Even after all of the previous issues have been salved, you can still have moisture issues if you seal the material up in boxes too quickly. The best practice is to leave the liners open on the boxes of polypropylene for at least 8 hours after pelletizing as an insurance policy. This can take up a bit of floor space but the hot pellets sitting in open boxes will burn off any bit of moisture that is still present. If you have to ship material in an emergency, liners should be tucked around the sides of the box and then the lid put on. Moisture can escape through the cardboard. You can also buy perforated liners which will help any residual moisture escape.
If you find that you are getting moisture at the bottom of the box or in the middle of the box, this is probably because the moisture was trapped by a closed liner and slowly drained to the bottom. You will never get this moisture out by leaving the boxes open. The material will have to be put into a dryer.

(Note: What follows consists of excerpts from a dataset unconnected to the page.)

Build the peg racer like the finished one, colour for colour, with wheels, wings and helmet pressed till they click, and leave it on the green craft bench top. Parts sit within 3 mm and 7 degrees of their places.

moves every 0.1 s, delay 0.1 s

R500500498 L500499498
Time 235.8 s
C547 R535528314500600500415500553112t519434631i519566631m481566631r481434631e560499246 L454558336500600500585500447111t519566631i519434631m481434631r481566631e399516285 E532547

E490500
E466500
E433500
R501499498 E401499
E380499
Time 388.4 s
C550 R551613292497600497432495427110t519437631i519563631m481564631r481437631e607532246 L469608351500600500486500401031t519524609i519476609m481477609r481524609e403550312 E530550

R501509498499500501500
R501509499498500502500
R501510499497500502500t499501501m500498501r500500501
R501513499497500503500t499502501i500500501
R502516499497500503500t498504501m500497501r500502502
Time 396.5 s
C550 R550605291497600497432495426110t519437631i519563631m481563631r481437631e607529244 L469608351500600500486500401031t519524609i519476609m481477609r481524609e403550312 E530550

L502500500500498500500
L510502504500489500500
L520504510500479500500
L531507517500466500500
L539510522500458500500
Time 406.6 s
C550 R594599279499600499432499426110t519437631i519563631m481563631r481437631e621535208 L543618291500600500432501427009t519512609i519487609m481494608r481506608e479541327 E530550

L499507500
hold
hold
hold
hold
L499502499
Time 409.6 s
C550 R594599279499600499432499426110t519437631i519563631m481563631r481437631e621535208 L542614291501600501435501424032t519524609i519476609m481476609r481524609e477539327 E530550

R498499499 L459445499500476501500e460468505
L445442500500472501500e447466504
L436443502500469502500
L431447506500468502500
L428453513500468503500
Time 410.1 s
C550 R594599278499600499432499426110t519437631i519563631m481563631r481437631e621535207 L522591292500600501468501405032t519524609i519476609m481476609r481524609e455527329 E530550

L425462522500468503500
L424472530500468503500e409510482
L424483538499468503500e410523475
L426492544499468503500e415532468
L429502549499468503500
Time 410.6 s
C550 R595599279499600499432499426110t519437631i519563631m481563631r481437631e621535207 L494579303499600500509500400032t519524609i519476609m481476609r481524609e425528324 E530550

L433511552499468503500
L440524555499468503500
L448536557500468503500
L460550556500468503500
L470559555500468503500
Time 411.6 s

If you get material in that has visible condensation under the liners, the best thing to do is to pop the lids off as soon as possible, open up the liners and put the boxes under a radiant heater or better yet, outside on a sunny or windy day. The moisture will burn off in a few hours. For really wet material, I have set up an empty Gaylord next to the wet box that is sitting in the sun and, throughout the day, bucketed the top layer from the wet box into the empty box. It will take some time, but you can dry whole boxes this way in a pinch. You can sell this sun-dried material at a premium like sun dried tomatoes if you want (don’t try that unless the customer has a good sense of humor).
Unfortunately, there is no one cause or solution to this problem and this is the reason why so many compounders experience it. I have been in the distribution business for over 30 years now and this problem creeps up over and over again from small and large compounders alike.
I would love to hear from anyone in the compounding business that has any tips on how to get rid of this problem because I am sure that I have not covered all of the causes and solutions here.
2 thoughts on “Condensation and Polypropylene”
Is Glass filled polypropylene resistant to slightly acidic condensation?
I would not expect acids to bother PP.